Petr Cech: Szczęsny czy Tytoń? Lewandowski!

Gracjan Bućkun
- Nie potrafie powiedzieć, czy jestem w stanie grać już teraz, ale są dwa dni i wszystko zmierza ku dobremu. Trenowałem i wszystko było w porządku, ale wiadomo, że nie był to maksymalny wysiłek - powiedział Petr Cech podczas konferencji prasowej.
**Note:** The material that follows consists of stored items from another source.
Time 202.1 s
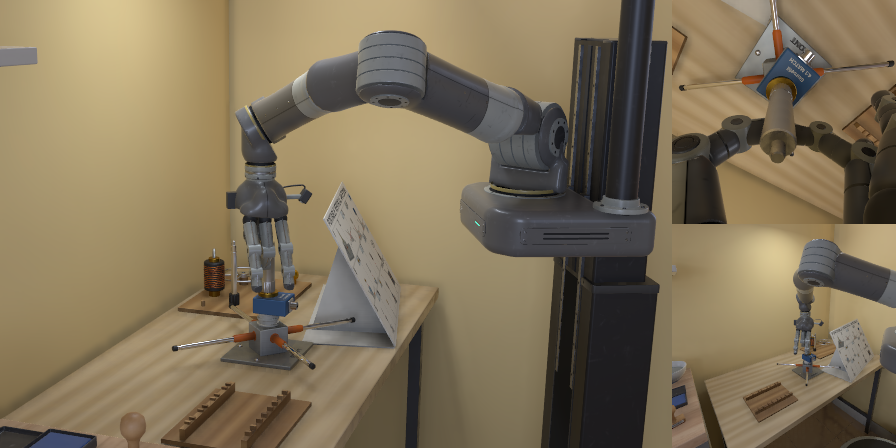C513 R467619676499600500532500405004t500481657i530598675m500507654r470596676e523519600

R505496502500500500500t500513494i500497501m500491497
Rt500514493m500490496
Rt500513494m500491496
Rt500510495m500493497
- Jutro planuję klasyczny trening bez żadnych ograniczeń i wtedy będę mógł powiedzieć więcej o możliwości grania w sobotnim spotkaniu. Chcę zagrać w tym meczu, bo nie ma na mistrzostwach spotkań niższej rangi i nie chcę niczego odpuszczać, natomiast jeżeli nie będę czuł, że jestem w 100% gotowy to na pewno trzeba będzie się zastanowić nad wyjściem na murawę z Polakami - powiedział Petr Cech na temat stanu swojego zdrowia.
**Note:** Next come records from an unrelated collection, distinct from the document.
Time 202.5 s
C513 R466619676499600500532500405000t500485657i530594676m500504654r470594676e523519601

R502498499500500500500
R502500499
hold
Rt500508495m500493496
Zaznaczył też, że nie myśli o niczym innym oprócz sobotniego meczu - Dla mnie nie ma znaczenia jaki sędzia będzie arbitrem spotkania z Polską. Wszyscy są wybrani do sędziowania jako najlepsi z najlepszych i nie zaprzątam sobie tym głowy.
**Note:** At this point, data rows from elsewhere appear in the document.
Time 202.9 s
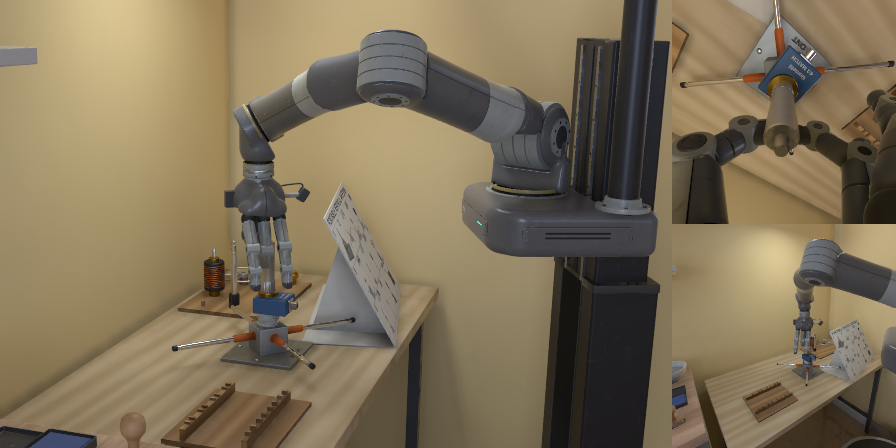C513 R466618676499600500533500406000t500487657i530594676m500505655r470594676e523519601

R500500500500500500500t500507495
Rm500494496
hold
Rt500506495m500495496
- Oglądałem mecz polskiego zespołu ten z Grecją i z Rosją. Widziałem, jak zachowują się przed bramką polscy napastnicy i będę jeszcze analizował ich postawę na boisku. Mam nadzieje, że uda mi się ich zatrzymać - powiedział bramkach zdobywcy Ligi Mistrzów.

Żartobliwie odpowiadając na pytania związane z obsadą bramki biało - czerwonych, dał do zrozumienia, że akurat ta pozycja nie ma dla niego znaczenia. - Gdybym był trenerem reprezentacji Polski i miał dylemat pomiędzy Szczęsnym, a Tytoniem to na bramce postawiłbym Lewandowskiego - zażartował Cech.

- Na pewno będzie ogromne wsparcie polskich fanów na stadionie we Wrocławiu i będzie to ich zachęcało prawdopodobnie do ataku. Pamiętam mecz w Chorzowie, kiedy przegraliśmy. To było dawno, ale atmosfera również była świetna i wiem na co stać waszych kibiców. Pokonaliśmy Grecję i to samo chcemy zrobić z Polską - dodał Petr Cech.

- Nie wspominam swoich błędów. Na szczęście ten z Grecją nie skomplikował naszej sytuacji i dowieźliśmy korzystny rezultat do końca - powiedział Cech.

- Z całą pewnością mecz będzie miał kilka faz. Będziemy się interesować wynikiem drugiego spotkania, jeżeli nasz będzie korzystny. Musimy grać na wygraną i nie myśleć o tym, czy remis da nam awans, czy też nie - zakończył bramkarz reprezentacji Czech.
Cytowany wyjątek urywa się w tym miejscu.